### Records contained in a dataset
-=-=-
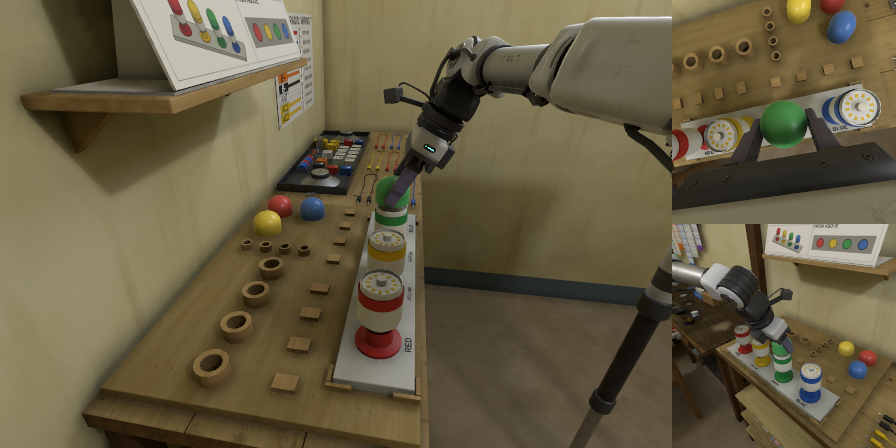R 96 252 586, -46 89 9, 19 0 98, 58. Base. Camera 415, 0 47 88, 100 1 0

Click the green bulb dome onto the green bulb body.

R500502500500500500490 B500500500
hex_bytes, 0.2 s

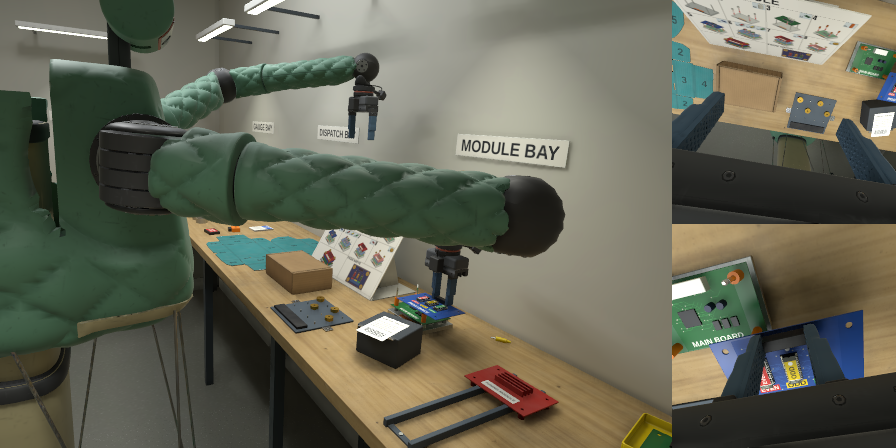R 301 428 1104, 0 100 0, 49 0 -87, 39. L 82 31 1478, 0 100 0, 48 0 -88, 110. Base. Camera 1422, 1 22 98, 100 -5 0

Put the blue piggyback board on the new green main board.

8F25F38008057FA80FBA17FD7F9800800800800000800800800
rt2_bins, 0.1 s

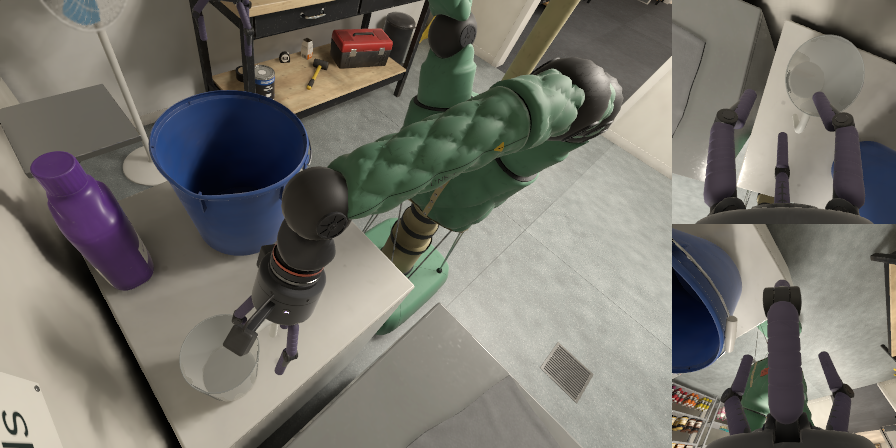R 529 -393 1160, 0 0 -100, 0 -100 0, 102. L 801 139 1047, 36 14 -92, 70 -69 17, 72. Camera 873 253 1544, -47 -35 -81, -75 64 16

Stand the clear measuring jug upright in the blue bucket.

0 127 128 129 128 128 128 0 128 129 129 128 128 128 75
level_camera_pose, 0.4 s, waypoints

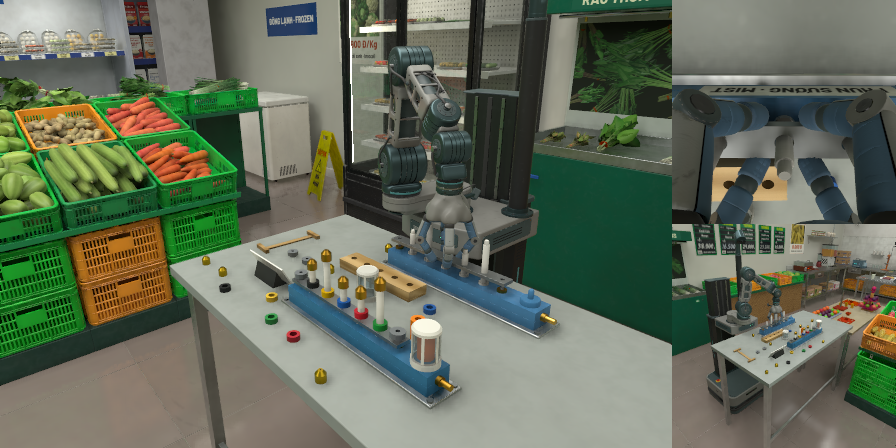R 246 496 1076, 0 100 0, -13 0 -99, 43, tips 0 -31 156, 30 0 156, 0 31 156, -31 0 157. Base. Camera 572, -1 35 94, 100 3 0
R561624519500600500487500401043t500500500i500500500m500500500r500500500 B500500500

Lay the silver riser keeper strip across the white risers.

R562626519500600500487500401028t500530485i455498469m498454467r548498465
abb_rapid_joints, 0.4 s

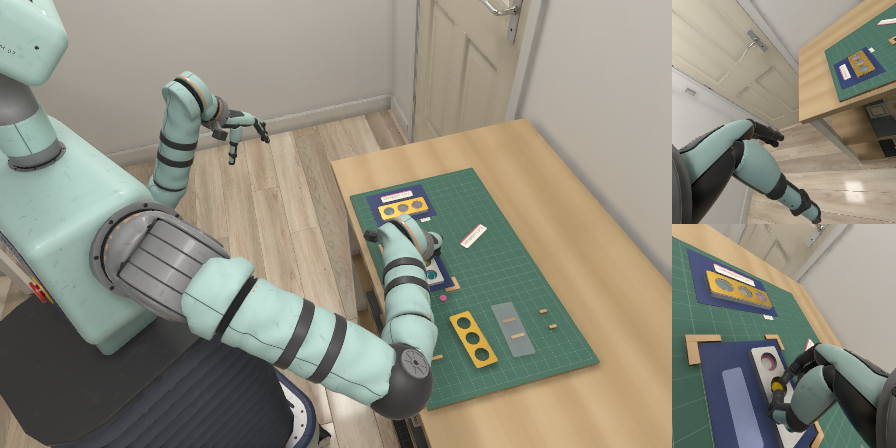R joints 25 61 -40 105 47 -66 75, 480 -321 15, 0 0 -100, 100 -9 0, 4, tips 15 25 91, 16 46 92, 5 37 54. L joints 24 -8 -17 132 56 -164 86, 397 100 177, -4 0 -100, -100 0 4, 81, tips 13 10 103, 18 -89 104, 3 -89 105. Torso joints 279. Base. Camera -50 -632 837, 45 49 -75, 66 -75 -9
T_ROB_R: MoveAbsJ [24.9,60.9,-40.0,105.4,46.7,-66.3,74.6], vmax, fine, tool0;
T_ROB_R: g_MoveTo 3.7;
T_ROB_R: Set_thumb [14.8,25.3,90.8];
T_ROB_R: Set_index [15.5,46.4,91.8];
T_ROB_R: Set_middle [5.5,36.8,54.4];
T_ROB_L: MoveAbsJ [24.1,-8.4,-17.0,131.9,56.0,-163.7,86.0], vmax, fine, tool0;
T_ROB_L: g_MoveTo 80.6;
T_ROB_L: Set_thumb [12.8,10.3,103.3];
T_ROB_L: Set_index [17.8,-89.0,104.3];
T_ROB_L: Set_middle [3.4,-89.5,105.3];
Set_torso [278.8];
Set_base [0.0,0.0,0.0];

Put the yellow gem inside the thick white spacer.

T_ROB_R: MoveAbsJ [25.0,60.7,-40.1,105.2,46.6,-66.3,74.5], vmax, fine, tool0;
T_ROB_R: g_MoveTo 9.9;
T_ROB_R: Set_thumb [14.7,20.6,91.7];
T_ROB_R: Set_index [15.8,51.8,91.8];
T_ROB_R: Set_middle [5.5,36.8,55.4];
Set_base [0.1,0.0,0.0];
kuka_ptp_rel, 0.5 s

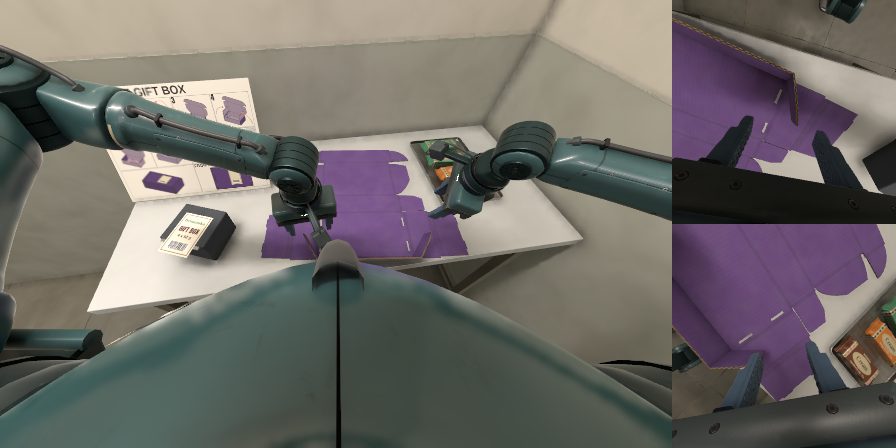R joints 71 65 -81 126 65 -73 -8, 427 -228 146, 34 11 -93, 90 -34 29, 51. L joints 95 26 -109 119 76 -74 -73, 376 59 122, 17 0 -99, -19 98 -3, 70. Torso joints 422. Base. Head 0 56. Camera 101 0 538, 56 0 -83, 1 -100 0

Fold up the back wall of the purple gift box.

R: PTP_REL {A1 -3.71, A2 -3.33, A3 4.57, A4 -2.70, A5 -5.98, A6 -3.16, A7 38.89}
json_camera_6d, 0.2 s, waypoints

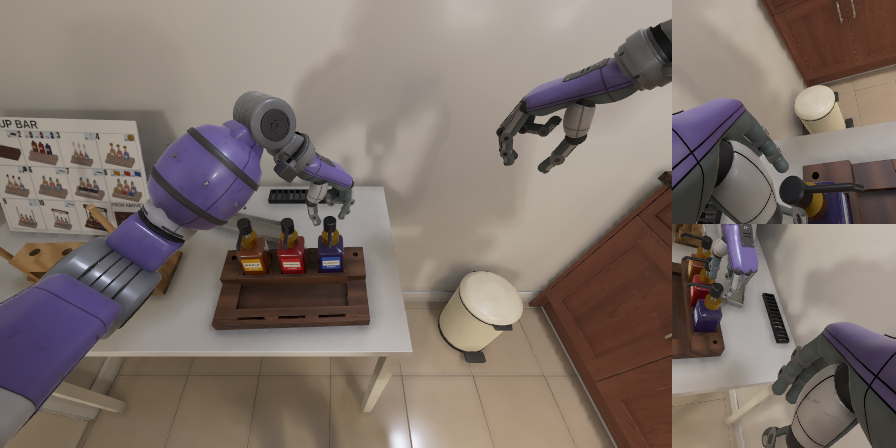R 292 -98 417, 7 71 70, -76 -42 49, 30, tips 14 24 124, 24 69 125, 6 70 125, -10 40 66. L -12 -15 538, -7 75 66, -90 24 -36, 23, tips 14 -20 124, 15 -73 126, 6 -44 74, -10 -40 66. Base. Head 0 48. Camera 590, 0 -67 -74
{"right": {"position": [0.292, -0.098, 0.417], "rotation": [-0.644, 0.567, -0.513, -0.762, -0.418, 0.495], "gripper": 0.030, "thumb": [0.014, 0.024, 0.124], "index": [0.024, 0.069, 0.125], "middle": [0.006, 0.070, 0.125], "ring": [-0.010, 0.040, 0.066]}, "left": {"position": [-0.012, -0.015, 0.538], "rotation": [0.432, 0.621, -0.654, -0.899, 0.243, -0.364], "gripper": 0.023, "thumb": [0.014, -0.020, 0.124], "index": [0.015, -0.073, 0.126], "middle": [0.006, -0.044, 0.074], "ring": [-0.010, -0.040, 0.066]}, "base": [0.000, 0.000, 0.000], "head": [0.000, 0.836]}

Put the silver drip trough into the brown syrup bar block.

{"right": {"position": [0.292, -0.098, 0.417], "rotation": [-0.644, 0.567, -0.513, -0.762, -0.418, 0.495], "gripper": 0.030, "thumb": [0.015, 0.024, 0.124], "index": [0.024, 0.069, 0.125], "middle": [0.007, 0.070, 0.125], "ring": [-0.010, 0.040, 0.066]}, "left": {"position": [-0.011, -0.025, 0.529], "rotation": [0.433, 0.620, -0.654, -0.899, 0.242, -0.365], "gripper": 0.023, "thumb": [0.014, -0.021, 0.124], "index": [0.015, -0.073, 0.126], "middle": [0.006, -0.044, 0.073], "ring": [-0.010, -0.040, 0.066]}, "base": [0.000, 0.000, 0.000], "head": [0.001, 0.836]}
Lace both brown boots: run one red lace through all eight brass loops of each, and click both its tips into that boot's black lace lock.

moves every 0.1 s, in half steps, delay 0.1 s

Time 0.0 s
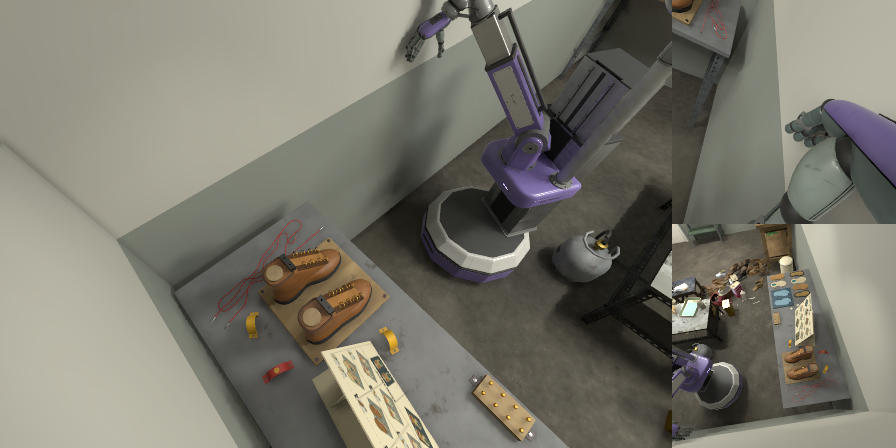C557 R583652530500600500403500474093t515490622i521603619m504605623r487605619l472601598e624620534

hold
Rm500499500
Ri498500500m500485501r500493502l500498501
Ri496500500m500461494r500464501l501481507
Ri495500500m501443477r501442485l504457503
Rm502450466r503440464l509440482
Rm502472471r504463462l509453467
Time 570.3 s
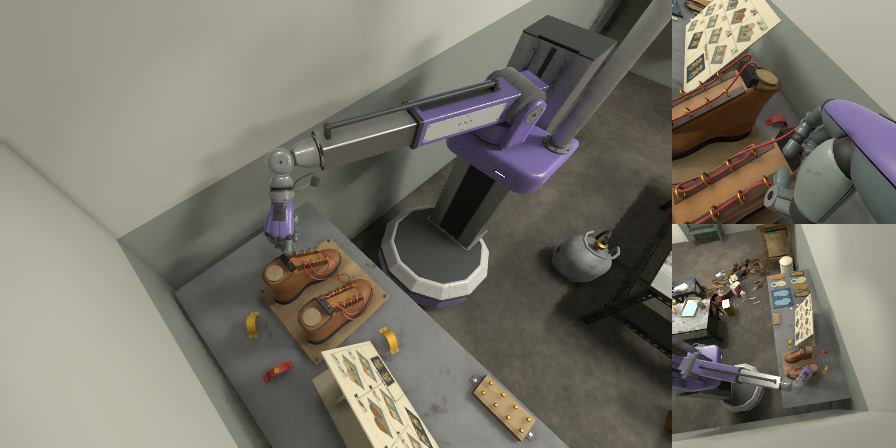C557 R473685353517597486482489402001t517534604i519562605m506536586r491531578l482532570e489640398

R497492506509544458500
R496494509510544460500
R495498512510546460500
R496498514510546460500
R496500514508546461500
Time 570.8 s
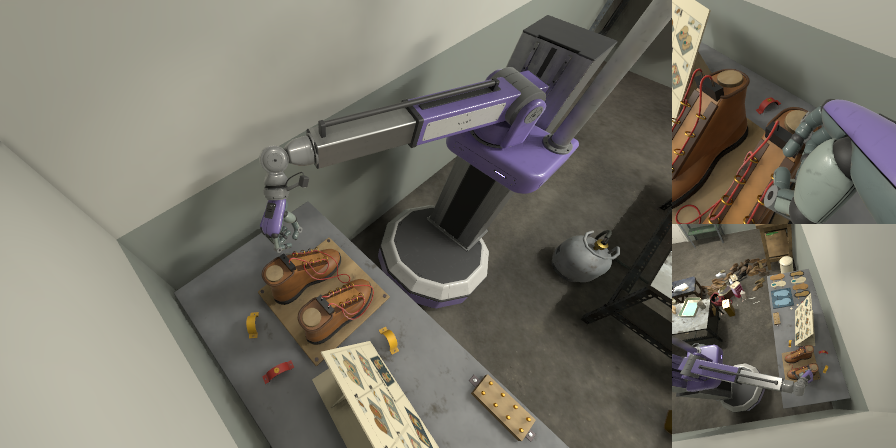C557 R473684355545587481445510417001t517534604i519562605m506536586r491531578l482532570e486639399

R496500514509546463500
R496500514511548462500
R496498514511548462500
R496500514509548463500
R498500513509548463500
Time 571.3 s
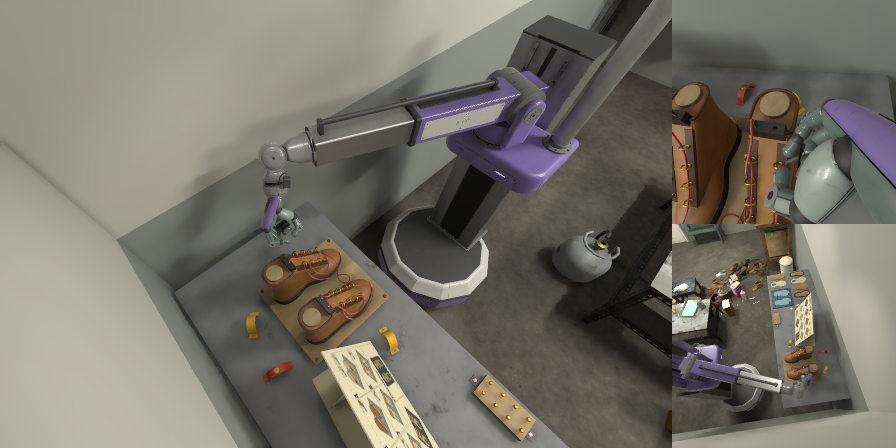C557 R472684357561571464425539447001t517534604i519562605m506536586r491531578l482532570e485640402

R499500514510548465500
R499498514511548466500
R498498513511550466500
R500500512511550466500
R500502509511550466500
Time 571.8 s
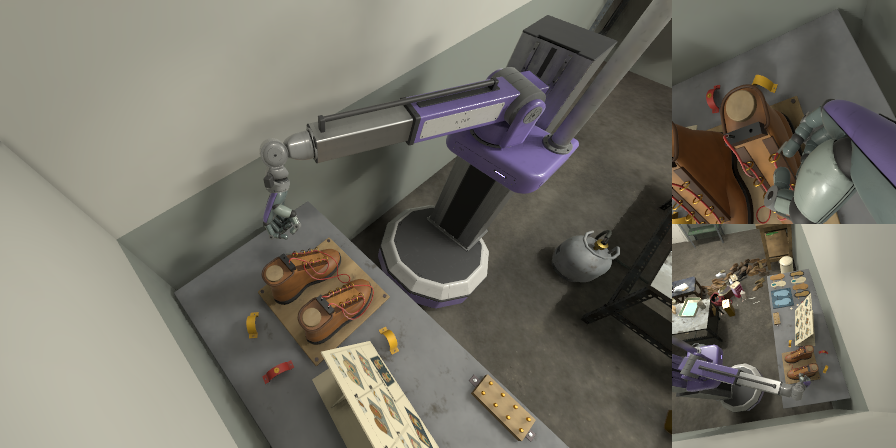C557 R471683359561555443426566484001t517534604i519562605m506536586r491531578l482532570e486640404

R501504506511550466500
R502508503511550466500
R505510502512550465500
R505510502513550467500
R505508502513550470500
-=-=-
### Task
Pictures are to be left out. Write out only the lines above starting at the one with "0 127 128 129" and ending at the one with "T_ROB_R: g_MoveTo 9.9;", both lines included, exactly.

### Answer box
0 127 128 129 128 128 128 0 128 129 129 128 128 128 75
level_camera_pose, 0.4 s, waypoints

R 246 496 1076, 0 100 0, -13 0 -99, 43, tips 0 -31 156, 30 0 156, 0 31 156, -31 0 157. Base. Camera 572, -1 35 94, 100 3 0
R561624519500600500487500401043t500500500i500500500m500500500r500500500 B500500500

Lay the silver riser keeper strip across the white risers.

R562626519500600500487500401028t500530485i455498469m498454467r548498465
abb_rapid_joints, 0.4 s

R joints 25 61 -40 105 47 -66 75, 480 -321 15, 0 0 -100, 100 -9 0, 4, tips 15 25 91, 16 46 92, 5 37 54. L joints 24 -8 -17 132 56 -164 86, 397 100 177, -4 0 -100, -100 0 4, 81, tips 13 10 103, 18 -89 104, 3 -89 105. Torso joints 279. Base. Camera -50 -632 837, 45 49 -75, 66 -75 -9
T_ROB_R: MoveAbsJ [24.9,60.9,-40.0,105.4,46.7,-66.3,74.6], vmax, fine, tool0;
T_ROB_R: g_MoveTo 3.7;
T_ROB_R: Set_thumb [14.8,25.3,90.8];
T_ROB_R: Set_index [15.5,46.4,91.8];
T_ROB_R: Set_middle [5.5,36.8,54.4];
T_ROB_L: MoveAbsJ [24.1,-8.4,-17.0,131.9,56.0,-163.7,86.0], vmax, fine, tool0;
T_ROB_L: g_MoveTo 80.6;
T_ROB_L: Set_thumb [12.8,10.3,103.3];
T_ROB_L: Set_index [17.8,-89.0,104.3];
T_ROB_L: Set_middle [3.4,-89.5,105.3];
Set_torso [278.8];
Set_base [0.0,0.0,0.0];

Put the yellow gem inside the thick white spacer.

T_ROB_R: MoveAbsJ [25.0,60.7,-40.1,105.2,46.6,-66.3,74.5], vmax, fine, tool0;
T_ROB_R: g_MoveTo 9.9;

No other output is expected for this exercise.